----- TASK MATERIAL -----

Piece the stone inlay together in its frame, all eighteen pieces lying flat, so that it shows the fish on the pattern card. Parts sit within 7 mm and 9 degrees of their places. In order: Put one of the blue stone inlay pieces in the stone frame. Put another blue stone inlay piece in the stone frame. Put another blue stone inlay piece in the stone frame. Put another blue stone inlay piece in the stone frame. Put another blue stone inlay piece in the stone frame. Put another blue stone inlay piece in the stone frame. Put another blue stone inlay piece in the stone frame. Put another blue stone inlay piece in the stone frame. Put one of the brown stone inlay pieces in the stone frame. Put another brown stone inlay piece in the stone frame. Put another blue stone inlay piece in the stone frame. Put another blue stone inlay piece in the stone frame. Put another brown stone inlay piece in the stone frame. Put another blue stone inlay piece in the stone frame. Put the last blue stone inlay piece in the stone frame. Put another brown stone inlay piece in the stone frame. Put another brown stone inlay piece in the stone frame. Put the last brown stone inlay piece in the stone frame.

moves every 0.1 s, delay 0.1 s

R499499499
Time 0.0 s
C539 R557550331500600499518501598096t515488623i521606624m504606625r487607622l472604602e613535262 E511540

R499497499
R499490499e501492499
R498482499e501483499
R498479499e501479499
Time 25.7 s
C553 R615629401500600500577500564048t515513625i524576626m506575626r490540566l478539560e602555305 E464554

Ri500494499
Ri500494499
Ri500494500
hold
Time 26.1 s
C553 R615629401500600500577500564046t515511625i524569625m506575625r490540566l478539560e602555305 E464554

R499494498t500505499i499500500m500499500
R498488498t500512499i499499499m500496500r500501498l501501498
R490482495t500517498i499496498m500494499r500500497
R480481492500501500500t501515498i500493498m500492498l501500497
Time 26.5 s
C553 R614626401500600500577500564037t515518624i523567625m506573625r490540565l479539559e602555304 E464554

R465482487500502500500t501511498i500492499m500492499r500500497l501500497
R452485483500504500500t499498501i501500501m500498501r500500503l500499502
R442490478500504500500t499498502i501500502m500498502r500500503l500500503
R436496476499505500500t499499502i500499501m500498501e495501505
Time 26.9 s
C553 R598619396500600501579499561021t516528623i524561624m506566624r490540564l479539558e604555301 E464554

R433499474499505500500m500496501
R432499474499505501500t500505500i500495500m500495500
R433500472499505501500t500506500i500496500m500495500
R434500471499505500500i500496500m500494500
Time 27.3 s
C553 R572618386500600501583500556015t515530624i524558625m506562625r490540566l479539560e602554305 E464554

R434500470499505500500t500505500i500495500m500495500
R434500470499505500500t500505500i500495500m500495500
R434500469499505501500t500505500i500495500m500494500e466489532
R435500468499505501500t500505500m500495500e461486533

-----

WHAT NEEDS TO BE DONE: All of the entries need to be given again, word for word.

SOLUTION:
Piece the stone inlay together in its frame, all eighteen pieces lying flat, so that it shows the fish on the pattern card. Parts sit within 7 mm and 9 degrees of their places. In order: Put one of the blue stone inlay pieces in the stone frame. Put another blue stone inlay piece in the stone frame. Put another blue stone inlay piece in the stone frame. Put another blue stone inlay piece in the stone frame. Put another blue stone inlay piece in the stone frame. Put another blue stone inlay piece in the stone frame. Put another blue stone inlay piece in the stone frame. Put another blue stone inlay piece in the stone frame. Put one of the brown stone inlay pieces in the stone frame. Put another brown stone inlay piece in the stone frame. Put another blue stone inlay piece in the stone frame. Put another blue stone inlay piece in the stone frame. Put another brown stone inlay piece in the stone frame. Put another blue stone inlay piece in the stone frame. Put the last blue stone inlay piece in the stone frame. Put another brown stone inlay piece in the stone frame. Put another brown stone inlay piece in the stone frame. Put the last brown stone inlay piece in the stone frame.

moves every 0.1 s, delay 0.1 s

R499499499
Time 0.0 s
C539 R557550331500600499518501598096t515488623i521606624m504606625r487607622l472604602e613535262 E511540

R499497499
R499490499e501492499
R498482499e501483499
R498479499e501479499
Time 25.7 s
C553 R615629401500600500577500564048t515513625i524576626m506575626r490540566l478539560e602555305 E464554

Ri500494499
Ri500494499
Ri500494500
hold
Time 26.1 s
C553 R615629401500600500577500564046t515511625i524569625m506575625r490540566l478539560e602555305 E464554

R499494498t500505499i499500500m500499500
R498488498t500512499i499499499m500496500r500501498l501501498
R490482495t500517498i499496498m500494499r500500497
R480481492500501500500t501515498i500493498m500492498l501500497
Time 26.5 s
C553 R614626401500600500577500564037t515518624i523567625m506573625r490540565l479539559e602555304 E464554

R465482487500502500500t501511498i500492499m500492499r500500497l501500497
R452485483500504500500t499498501i501500501m500498501r500500503l500499502
R442490478500504500500t499498502i501500502m500498502r500500503l500500503
R436496476499505500500t499499502i500499501m500498501e495501505
Time 26.9 s
C553 R598619396500600501579499561021t516528623i524561624m506566624r490540564l479539558e604555301 E464554

R433499474499505500500m500496501
R432499474499505501500t500505500i500495500m500495500
R433500472499505501500t500506500i500496500m500495500
R434500471499505500500i500496500m500494500
Time 27.3 s
C553 R572618386500600501583500556015t515530624i524558625m506562625r490540566l479539560e602554305 E464554

R434500470499505500500t500505500i500495500m500495500
R434500470499505500500t500505500i500495500m500495500
R434500469499505501500t500505500i500495500m500494500e466489532
R435500468499505501500t500505500m500495500e461486533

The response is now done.